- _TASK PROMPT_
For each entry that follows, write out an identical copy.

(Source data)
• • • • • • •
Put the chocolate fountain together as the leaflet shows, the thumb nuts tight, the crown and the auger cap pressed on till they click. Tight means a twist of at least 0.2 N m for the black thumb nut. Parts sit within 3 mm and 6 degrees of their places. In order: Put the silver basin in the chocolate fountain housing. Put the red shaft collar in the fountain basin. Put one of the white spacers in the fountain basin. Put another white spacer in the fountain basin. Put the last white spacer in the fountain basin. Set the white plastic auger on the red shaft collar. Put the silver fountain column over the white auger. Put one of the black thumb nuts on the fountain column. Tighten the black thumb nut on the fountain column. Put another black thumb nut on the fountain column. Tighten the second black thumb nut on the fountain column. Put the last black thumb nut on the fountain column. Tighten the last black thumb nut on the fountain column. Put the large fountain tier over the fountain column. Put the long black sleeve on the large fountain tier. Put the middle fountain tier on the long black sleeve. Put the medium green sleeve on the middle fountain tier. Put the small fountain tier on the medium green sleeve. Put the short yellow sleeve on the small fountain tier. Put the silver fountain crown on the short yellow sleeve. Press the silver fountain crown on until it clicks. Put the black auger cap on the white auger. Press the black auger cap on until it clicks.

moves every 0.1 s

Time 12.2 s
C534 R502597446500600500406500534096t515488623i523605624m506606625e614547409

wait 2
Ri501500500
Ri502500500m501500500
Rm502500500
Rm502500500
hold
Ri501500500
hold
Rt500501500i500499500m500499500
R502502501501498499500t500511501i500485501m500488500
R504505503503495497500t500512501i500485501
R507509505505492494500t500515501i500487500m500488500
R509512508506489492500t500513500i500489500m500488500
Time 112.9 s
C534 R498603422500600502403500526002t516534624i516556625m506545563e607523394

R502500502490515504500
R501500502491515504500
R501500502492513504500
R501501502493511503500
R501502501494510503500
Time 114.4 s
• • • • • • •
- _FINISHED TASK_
Put the chocolate fountain together as the leaflet shows, the thumb nuts tight, the crown and the auger cap pressed on till they click. Tight means a twist of at least 0.2 N m for the black thumb nut. Parts sit within 3 mm and 6 degrees of their places. In order: Put the silver basin in the chocolate fountain housing. Put the red shaft collar in the fountain basin. Put one of the white spacers in the fountain basin. Put another white spacer in the fountain basin. Put the last white spacer in the fountain basin. Set the white plastic auger on the red shaft collar. Put the silver fountain column over the white auger. Put one of the black thumb nuts on the fountain column. Tighten the black thumb nut on the fountain column. Put another black thumb nut on the fountain column. Tighten the second black thumb nut on the fountain column. Put the last black thumb nut on the fountain column. Tighten the last black thumb nut on the fountain column. Put the large fountain tier over the fountain column. Put the long black sleeve on the large fountain tier. Put the middle fountain tier on the long black sleeve. Put the medium green sleeve on the middle fountain tier. Put the small fountain tier on the medium green sleeve. Put the short yellow sleeve on the small fountain tier. Put the silver fountain crown on the short yellow sleeve. Press the silver fountain crown on until it clicks. Put the black auger cap on the white auger. Press the black auger cap on until it clicks.

moves every 0.1 s

Time 12.2 s
C534 R502597446500600500406500534096t515488623i523605624m506606625e614547409

wait 2
Ri501500500
Ri502500500m501500500
Rm502500500
Rm502500500
hold
Ri501500500
hold
Rt500501500i500499500m500499500
R502502501501498499500t500511501i500485501m500488500
R504505503503495497500t500512501i500485501
R507509505505492494500t500515501i500487500m500488500
R509512508506489492500t500513500i500489500m500488500
Time 112.9 s
C534 R498603422500600502403500526002t516534624i516556625m506545563e607523394

R502500502490515504500
R501500502491515504500
R501500502492513504500
R501501502493511503500
R501502501494510503500
Time 114.4 s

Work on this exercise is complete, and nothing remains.